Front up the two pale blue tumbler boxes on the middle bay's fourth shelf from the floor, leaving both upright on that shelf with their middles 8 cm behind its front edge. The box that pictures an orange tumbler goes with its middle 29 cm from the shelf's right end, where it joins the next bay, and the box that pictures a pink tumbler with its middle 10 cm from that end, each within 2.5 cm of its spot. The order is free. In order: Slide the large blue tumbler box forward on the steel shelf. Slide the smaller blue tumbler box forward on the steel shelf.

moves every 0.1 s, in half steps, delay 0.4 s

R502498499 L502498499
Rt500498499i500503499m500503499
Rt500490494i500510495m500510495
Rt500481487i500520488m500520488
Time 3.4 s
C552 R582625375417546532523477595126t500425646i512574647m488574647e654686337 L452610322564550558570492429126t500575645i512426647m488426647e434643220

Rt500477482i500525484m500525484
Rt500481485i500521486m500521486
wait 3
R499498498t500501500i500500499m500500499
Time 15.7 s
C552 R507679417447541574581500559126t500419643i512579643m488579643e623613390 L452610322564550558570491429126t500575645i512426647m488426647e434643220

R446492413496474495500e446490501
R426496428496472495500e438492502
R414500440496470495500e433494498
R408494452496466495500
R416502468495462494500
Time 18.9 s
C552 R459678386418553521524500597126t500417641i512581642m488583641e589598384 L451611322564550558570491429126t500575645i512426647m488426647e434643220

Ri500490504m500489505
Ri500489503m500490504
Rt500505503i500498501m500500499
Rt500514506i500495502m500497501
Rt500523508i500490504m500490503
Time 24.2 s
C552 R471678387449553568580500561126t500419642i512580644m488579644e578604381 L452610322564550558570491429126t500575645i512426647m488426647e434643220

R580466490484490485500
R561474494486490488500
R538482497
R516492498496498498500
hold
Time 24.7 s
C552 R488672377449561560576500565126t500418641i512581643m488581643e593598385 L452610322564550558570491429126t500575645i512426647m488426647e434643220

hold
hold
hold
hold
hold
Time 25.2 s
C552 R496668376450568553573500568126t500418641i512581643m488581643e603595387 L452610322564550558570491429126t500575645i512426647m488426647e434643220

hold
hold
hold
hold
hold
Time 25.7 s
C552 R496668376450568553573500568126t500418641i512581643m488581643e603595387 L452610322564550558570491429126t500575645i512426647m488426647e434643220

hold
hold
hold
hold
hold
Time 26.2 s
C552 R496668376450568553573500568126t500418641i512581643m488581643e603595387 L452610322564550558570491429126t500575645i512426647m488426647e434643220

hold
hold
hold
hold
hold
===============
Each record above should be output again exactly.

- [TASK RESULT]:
Front up the two pale blue tumbler boxes on the middle bay's fourth shelf from the floor, leaving both upright on that shelf with their middles 8 cm behind its front edge. The box that pictures an orange tumbler goes with its middle 29 cm from the shelf's right end, where it joins the next bay, and the box that pictures a pink tumbler with its middle 10 cm from that end, each within 2.5 cm of its spot. The order is free. In order: Slide the large blue tumbler box forward on the steel shelf. Slide the smaller blue tumbler box forward on the steel shelf.

moves every 0.1 s, in half steps, delay 0.4 s

R502498499 L502498499
Rt500498499i500503499m500503499
Rt500490494i500510495m500510495
Rt500481487i500520488m500520488
Time 3.4 s
C552 R582625375417546532523477595126t500425646i512574647m488574647e654686337 L452610322564550558570492429126t500575645i512426647m488426647e434643220

Rt500477482i500525484m500525484
Rt500481485i500521486m500521486
wait 3
R499498498t500501500i500500499m500500499
Time 15.7 s
C552 R507679417447541574581500559126t500419643i512579643m488579643e623613390 L452610322564550558570491429126t500575645i512426647m488426647e434643220

R446492413496474495500e446490501
R426496428496472495500e438492502
R414500440496470495500e433494498
R408494452496466495500
R416502468495462494500
Time 18.9 s
C552 R459678386418553521524500597126t500417641i512581642m488583641e589598384 L451611322564550558570491429126t500575645i512426647m488426647e434643220

Ri500490504m500489505
Ri500489503m500490504
Rt500505503i500498501m500500499
Rt500514506i500495502m500497501
Rt500523508i500490504m500490503
Time 24.2 s
C552 R471678387449553568580500561126t500419642i512580644m488579644e578604381 L452610322564550558570491429126t500575645i512426647m488426647e434643220

R580466490484490485500
R561474494486490488500
R538482497
R516492498496498498500
hold
Time 24.7 s
C552 R488672377449561560576500565126t500418641i512581643m488581643e593598385 L452610322564550558570491429126t500575645i512426647m488426647e434643220

hold
hold
hold
hold
hold
Time 25.2 s
C552 R496668376450568553573500568126t500418641i512581643m488581643e603595387 L452610322564550558570491429126t500575645i512426647m488426647e434643220

hold
hold
hold
hold
hold
Time 25.7 s
C552 R496668376450568553573500568126t500418641i512581643m488581643e603595387 L452610322564550558570491429126t500575645i512426647m488426647e434643220

hold
hold
hold
hold
hold
Time 26.2 s
C552 R496668376450568553573500568126t500418641i512581643m488581643e603595387 L452610322564550558570491429126t500575645i512426647m488426647e434643220

hold
hold
hold
hold
hold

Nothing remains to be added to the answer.